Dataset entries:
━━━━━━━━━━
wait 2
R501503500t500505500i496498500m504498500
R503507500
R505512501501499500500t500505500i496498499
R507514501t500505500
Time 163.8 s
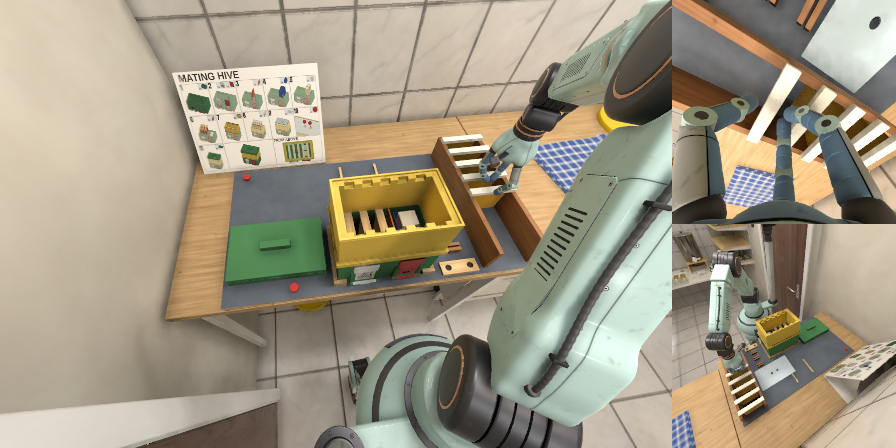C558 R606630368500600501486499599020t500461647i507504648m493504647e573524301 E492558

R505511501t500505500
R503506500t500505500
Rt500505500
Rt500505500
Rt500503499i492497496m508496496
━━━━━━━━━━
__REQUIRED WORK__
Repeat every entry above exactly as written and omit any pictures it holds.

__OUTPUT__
wait 2
R501503500t500505500i496498500m504498500
R503507500
R505512501501499500500t500505500i496498499
R507514501t500505500
Time 163.8 s
C558 R606630368500600501486499599020t500461647i507504648m493504647e573524301 E492558

R505511501t500505500
R503506500t500505500
Rt500505500
Rt500505500
Rt500503499i492497496m508496496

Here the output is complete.